Hacker News new | ask | show | jobs
by captainmuon 1538 days ago
One upside of smaller repos that I rarely hear about is that it forces you to think about versioning. If you have a monorepo, you often don't version individual components, you just have master that always builds. If your product is a user facing website, that is fine. But if you make releases, and have multiple components in different versions that have a stable API, and are expected to work in different combinations, then it is a real hassle. Of course you can tag individual library versions in a monorepo, but that is not the way of least resistance.

One place I've worked at migrated to a monorepo, the ATLAS experiment at CERN. It was not bad, although there were the usual problems with long checkout time. But it worked because we tended to version every single piece of software together in a big "release" anyway (to make scientific results reproducable).

4 comments

This almost feels like a version of Conway's Law: you inevitably ship the org structure.

Your dev tooling also influences the shape of the thing that you write. If you have a monorepo then it encourages you to ship a monolith that freely interoperates with itself. If you have multiple repoes that need to be versioned against each other, you will ship components with more stable APIs.

So this means that if you ship a product within which customers are free to update portions of them at will, then using a monorepo will make things more difficult than necessary.

And if you ship a single unversioned monolith to the world, then using multiple repoes adds unnecessary friction to working within the company.

Google, at one point, had component versioning that was not just "build everything from the latest commit". Libraries within the tree would get tagged releases, and everything else would build from the latest tag of those libraries.
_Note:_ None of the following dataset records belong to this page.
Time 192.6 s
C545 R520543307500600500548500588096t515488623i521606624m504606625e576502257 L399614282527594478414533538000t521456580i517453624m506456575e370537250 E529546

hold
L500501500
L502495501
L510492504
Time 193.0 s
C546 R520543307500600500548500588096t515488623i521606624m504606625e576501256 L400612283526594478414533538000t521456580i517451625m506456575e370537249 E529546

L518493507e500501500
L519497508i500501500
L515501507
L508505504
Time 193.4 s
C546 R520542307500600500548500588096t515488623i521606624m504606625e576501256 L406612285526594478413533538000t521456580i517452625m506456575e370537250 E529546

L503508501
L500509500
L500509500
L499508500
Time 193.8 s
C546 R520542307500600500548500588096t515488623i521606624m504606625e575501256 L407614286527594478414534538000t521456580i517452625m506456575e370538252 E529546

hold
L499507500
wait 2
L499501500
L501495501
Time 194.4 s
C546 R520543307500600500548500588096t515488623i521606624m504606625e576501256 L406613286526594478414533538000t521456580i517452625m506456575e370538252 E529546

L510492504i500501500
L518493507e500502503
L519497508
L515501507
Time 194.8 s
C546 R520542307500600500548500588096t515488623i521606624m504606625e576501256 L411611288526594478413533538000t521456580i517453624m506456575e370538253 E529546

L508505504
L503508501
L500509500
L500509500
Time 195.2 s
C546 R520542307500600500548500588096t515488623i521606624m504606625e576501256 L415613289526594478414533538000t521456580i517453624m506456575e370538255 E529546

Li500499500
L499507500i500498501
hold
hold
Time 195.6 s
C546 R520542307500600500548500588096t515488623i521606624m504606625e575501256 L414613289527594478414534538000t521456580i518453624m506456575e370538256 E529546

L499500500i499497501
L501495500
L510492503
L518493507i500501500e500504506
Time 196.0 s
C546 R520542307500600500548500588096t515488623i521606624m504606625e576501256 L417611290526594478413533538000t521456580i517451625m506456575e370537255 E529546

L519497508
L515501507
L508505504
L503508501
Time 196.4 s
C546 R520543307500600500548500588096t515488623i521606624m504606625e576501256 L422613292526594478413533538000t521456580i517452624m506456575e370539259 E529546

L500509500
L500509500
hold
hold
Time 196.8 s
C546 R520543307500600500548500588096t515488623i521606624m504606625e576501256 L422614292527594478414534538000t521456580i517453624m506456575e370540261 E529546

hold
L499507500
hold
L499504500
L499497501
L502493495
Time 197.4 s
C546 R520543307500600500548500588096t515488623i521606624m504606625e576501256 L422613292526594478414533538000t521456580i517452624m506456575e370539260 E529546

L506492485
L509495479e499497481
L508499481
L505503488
This practice was abandoned, but I don't know the reasoning for why it was abandoned.

People hated that they couldn't make atomic changes across components. Google's monorepo means everybody has to move in lock-step, which is bad for everybody:

* library maintainers must make sure they don't introduce any regressions to any users at all. There's no major version number that you can increment to let people know that something has changed. Development necessarily slows.

* Library users must deal with any breakage in any library they use. Breakage can happen at any time because everybody effectively builds from HEAD. There are complicated systems in place for tracking ranges of bad CL numbers

Monorepo isn't entirely to blame for this, but it certainly doesn't help. I've been at Google 15 years and I'm tired of this.

Question: Doesn't the same thing apply to managed services?

Let's say you want to make a change to the filesystem. You can change the client libraries today, but old client libraries are going to be in production for weeks, or longer. Your filesystem service has to be backwards compatible with some weeks or months of filesystem libraries.

Yes, and this is a good thing! If you're building infrastructure that people are going to come to rely on, it shouldn't change very much. Its interface certainly shouldn't change without very good reason.

Another problem Google has is that people feel the need to change things in order to get promoted.

Regarding tracking bad CL ranges: Ecosystems (outside Google) which use versioned packages have the same requirement. If some version of a package you depend on has a bug then you might detect it yourself if you're lucky but more likely you won't detect it, so you need to use tools to centrally track known-bad versions and check whether your systems are affected. Package repositories support removing versions that are known to be bad for the same reason. Most of the attention in these areas is on security related bugs right now, but that's really just a sub-category of the overall problem.

I don't think the bad-versions tracking outside Google is any less complicated than the bad-CL-ranges tracking inside Google.

Your frustration has already been addressed in danluu article under the header "Cross-project changes"

I believe he said that he wrote this article to avoid repeating the same convo again and again....

Right, smaller repos add more friction to dependencies, that is certain, but flipside view of that is that it enforces API boundaries and thinking about systems building as SOLID components in their own right.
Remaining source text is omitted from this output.